Из колбасных миазмов, от лязга деловитых долот и зубил, под гам горлодеров с поклажей булочек или спичек мы протискивались, словно всплывали, на плоскость озимой травы в курчавых родинках рощ, уставленной сосудами гражданской славы почти до Тибра, который испокон отпугивает город паводками, и по пути к одноименному портику огибали театр Помпея, где строитель, обдумывая автограф фронтона, запутался в падежах своего третьего консульства — по совету Кикерона он проставил аббревиатуру, но теперь реставратор, сам при жизни юморист, заменил на цифру. Там, под танец двенадцати олицетворенных наций, какие-то четверо вечно тягались на пальцах в чет-нечет и сплотились в памяти с ландшафтом, так что годы спустя оставили по себе отверстие, как в заерзанной стенописи, разбросав по погосту отслужившие фаланги.
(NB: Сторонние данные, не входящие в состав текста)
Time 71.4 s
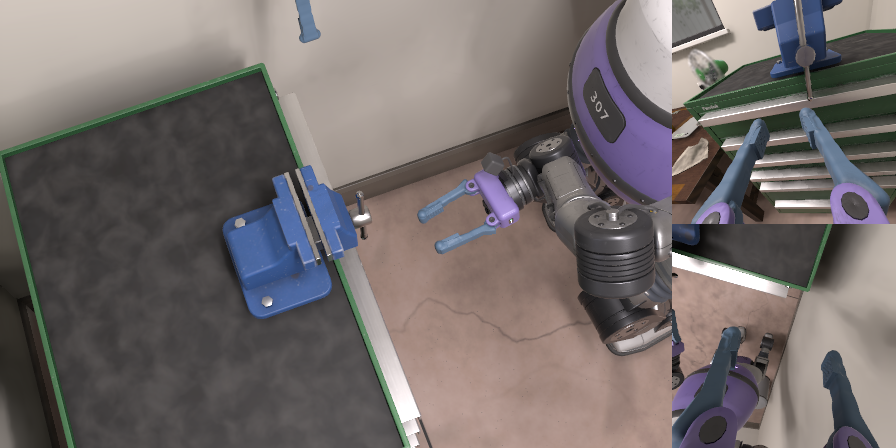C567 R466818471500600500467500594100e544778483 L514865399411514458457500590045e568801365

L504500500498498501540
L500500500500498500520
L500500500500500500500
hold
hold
Истукан Помпея, по словам Кайкины, Кайсар перенес из курии, чтобы убрать напоминание: под ним настигли диктатора его тридцать железных журавлей, чему должен быть отпечаток в каменных глазах, а прежде будущий мертвый пенял перед трупом мраморного на бессилие явить милость. Кикерон, имевший уйму советов обоим, кончил молча, на тарелке у М. Антония, не обнаружив под золотым языком подходящей гортани, а прочих органов и в помине. Я встречал его бюст на Палатине — лучше бы ему оставаться бюстом.
Примечательно, что из всех возможных объектов паломничества мы предпочли именно Марсово поле, стиснутое до окрестностей Помпеевых построек, хотя портик Октавии или дальний Алтарь Мира манили не меньше — после крохотного Тарракона выбор был почти неисчерпаем. В одиноких вылазках, а затем и с друзьями иного разряда, чье развитие не целиком пошло в голову или вообще ее обогнуло, я истоптал весь остальной город, Субуру и Сандальную, сады Эсквили-на и Капитолийский спуск, а подступы к палатинскому логову были давно проверены и нанесены на особый лоскут. Наедине же с Кайкиной телесное любопытство гасло, он уводил в катакомбы духа и был словесен до страсти, но без этрусской спеси и шаманства — ему скорее сгодилась бы в отечество Палестина, чем Италия. Наши земные отражения, понимая свою ненадобность, больше не перечили утвержденному маршруту.
Сейчас бесполезно вспоминать фантазии, где я соучаствовал шире чем на равных, без краски расставаясь с торопливыми тайнами — он принимал их с лёта, как пес тряпичный мяч, и осколки детской вселенной слипались во взаимном узнавании. Его познания были шире и вразумительней моих, подхваченных на ходу без траты усердия — так лакомится ленивая рыба, вспарывая ил невнимательной челюстью, а он разгребал до грунта и собирал поштучно. Но если впервые он предстал мне глыбой авторитета, арбитром благородства и эрудиции, то теперь мы равнялись, и уроки Вергилия я оплачивал обильным Каллимахом или Теокритом, где мы неумело искали истоков и параллелей. В латыни оставалось все меньше тайн, но еще не миновала чарующая странность, какая всегда сопутствует покорению чужой речи, — слова собственной не имеют внешно- сти, а эти новые так сладко перекатывать во рту, словно заговорил лишь сегодня, и какой-нибудь Аристотель усмотрел бы в них избыток формы, если бы как истый эллин — пусть даже македонянин — не был одноязычен. Этот еще сторонний взгляд выхватывал в тексте неведомые Кайкине аллитерации, а в классе Эрмагор рекомендовал не утрировать дикцию.